By Chikako Mogi
TOKYO, April 8 (Reuters) - The euro rallied to a three-month high against the yen on Tuesday as Japanese investors bought higher-yielding foreign assets at the start of a new financial year.
The euro also rose against the dollar on prospects for steady euro zone interest rates. The outlook contrasts with market expectations for the Federal Reserve to lower interest rates further this month.
Traders said Japanese investors appear to have been allocating funds for fiscal 2008/09, which began on April 1, although not in huge amounts, and such flows were likely to lead to yen selling against higher-yielding currencies.
"The market moves reflect a strong appetite among Japanese investors for foreign assets at the start of the business year, which is compounded by diverging paths of monetary policy between the Fed and the ECB, which lend support to the euro," said Hideki Amikura, a forex manager at Nomura Trust and Banking.

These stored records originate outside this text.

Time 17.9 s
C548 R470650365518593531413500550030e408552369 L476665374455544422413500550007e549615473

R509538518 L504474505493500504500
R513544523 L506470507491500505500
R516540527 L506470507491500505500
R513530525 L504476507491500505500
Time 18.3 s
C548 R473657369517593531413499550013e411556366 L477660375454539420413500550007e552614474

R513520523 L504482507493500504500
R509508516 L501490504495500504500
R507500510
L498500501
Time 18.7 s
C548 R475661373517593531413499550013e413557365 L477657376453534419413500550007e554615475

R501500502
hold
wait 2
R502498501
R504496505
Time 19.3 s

The euro hit a three-month high of 161.75 yen <EURJPY=R> on electronic trading platform EBS, before slipping to 161.13 yen, up 0.3 percent from late U.S. trading on Monday.
The single European currency also jumped more than one cent from the day's lows to as high as $1.5799 <EUR=>. It later trimmed some of its gains to stand at $1.5751 for a rise of 0.3 percent.

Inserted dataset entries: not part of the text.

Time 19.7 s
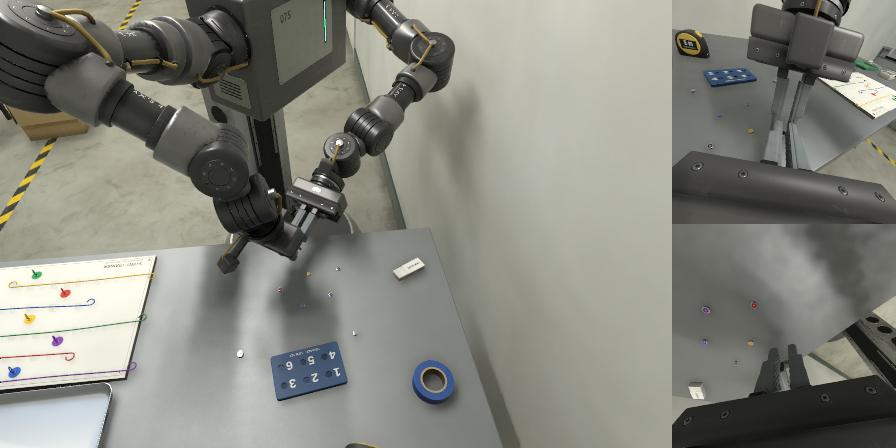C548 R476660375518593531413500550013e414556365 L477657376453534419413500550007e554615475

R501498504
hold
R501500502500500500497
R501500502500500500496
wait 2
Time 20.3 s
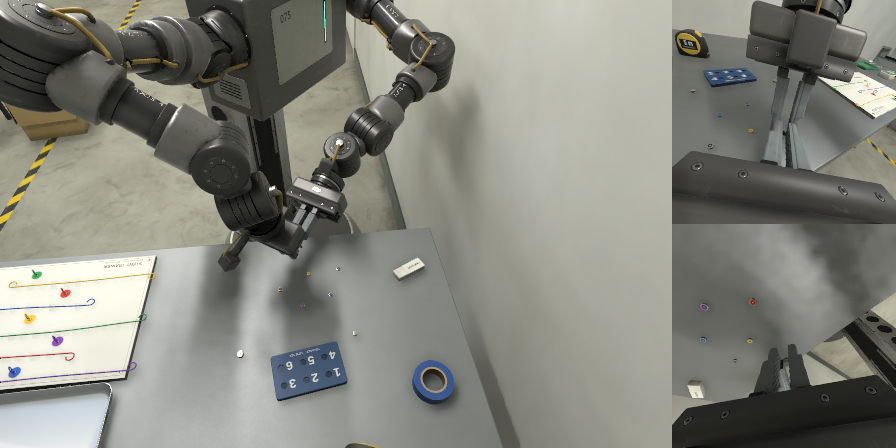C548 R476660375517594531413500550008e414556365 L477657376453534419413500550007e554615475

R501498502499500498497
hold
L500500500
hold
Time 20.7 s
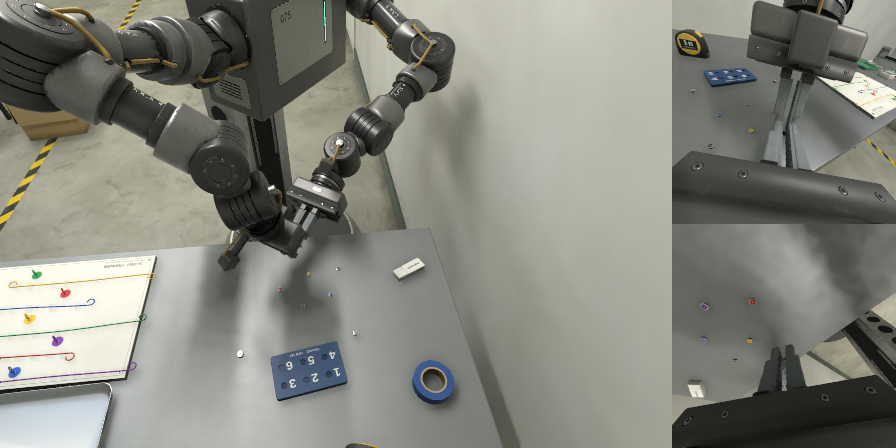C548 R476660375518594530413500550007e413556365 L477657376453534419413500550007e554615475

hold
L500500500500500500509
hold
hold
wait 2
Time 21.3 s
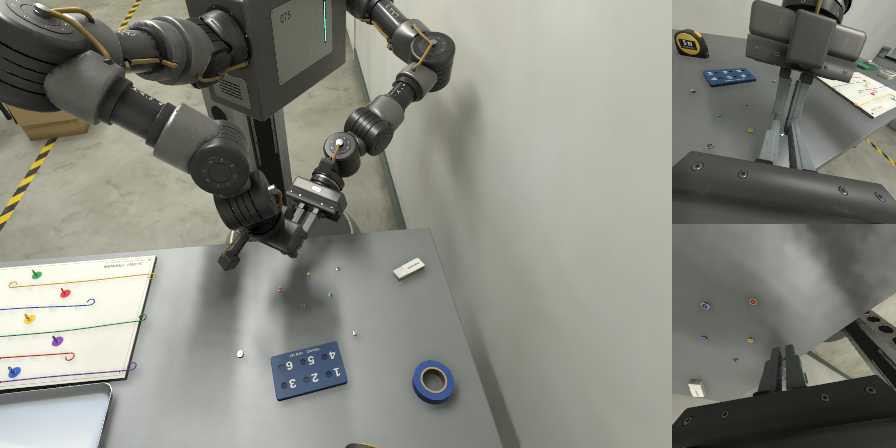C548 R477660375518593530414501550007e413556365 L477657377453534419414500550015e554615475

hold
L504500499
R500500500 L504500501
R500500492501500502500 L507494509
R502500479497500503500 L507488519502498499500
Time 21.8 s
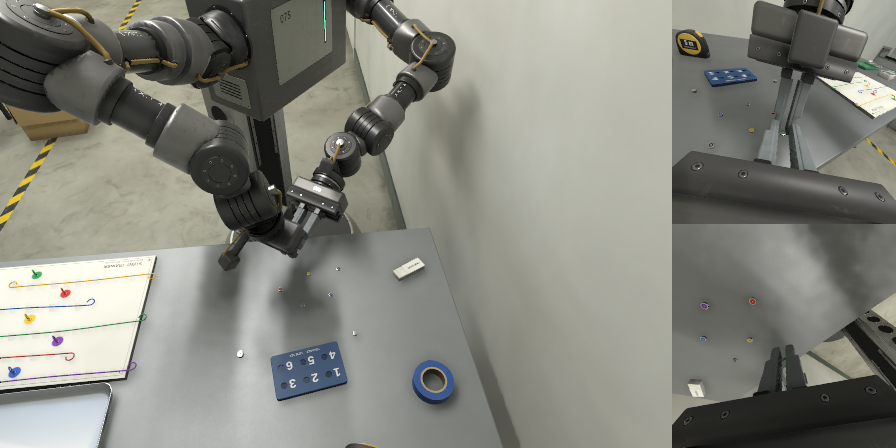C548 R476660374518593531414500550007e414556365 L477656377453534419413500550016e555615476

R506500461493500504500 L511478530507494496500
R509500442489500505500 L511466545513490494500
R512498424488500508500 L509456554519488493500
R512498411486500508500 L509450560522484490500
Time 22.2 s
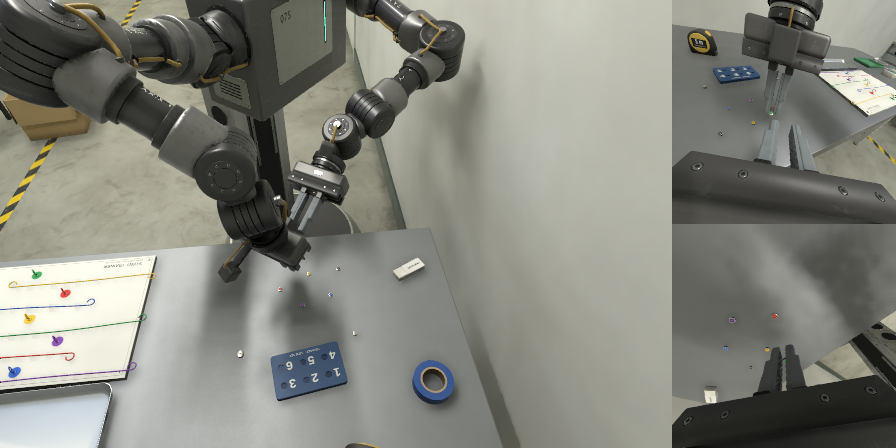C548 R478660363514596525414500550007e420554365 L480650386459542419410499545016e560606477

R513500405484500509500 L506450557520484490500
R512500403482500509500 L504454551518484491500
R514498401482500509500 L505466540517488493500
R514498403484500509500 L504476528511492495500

The euro's gains picked up steam after triggering stop-loss bids at levels above $1.5730, but its failure to break above $1.5800 later prompted some long liquidation, traders said.
The rise in the euro pushed the dollar lower against the yen to 102.27 yen <JPY=>, down about 0.2 percent from late New York.
The Federal Reserve is expected to cut interest rates at its meeting on April 29-30, after slashing its benchmark overnight lending rate by 3 percentage points to 2.25 percent since mid-September, wiping out the dollar's yield advantage against the euro.
The European Central Bank is widely expected to leave its key rate on hold at 4 percent on Thursday, while the Bank of England, which also meets on Thursday, is seen cutting rates a quarter percentage point to 5 percent.
The Bank of Japan started a two-day policy meeting on Tuesday. Many in the markets expect it to keep interest rates at the current 0.5 percent this year.
BUOYANT EURO
Concerns expressed by European officials about strong euro zone inflation pressures dampened expectations for the ECB to lower rates this year, lending support to the euro, traders said.
But at the same time, traders said major currencies were unlikely to break out of recent ranges as players cautiously await Friday's meeting of Group of Seven finance ministers and central bankers.
"Wariness that the G7 could express discomfort over the euro's strength is making it difficult to buy the euro before the weekend meeting. Players are reluctant to sell the euro given that interest rates aren't heading lower anytime soon," said a dealer at a big Japanese bank.
Despite signs of stability returning to financial markets, last week's jobs data deepened worries about a U.S. recession, boding ill for the dollar.
"The dollar is weak overall and this is not disorderly given U.S. fundamentals. With the prospect of further declines in U.S. interest rates, it makes sense that few want to buy the dollar right now," the dealer at the European bank said.
Later on Tuesday the Fed will release minutes of its March 18 policy meeting that could offer clues on how far policymakers are prepared to cut the benchmark rate, analysts said.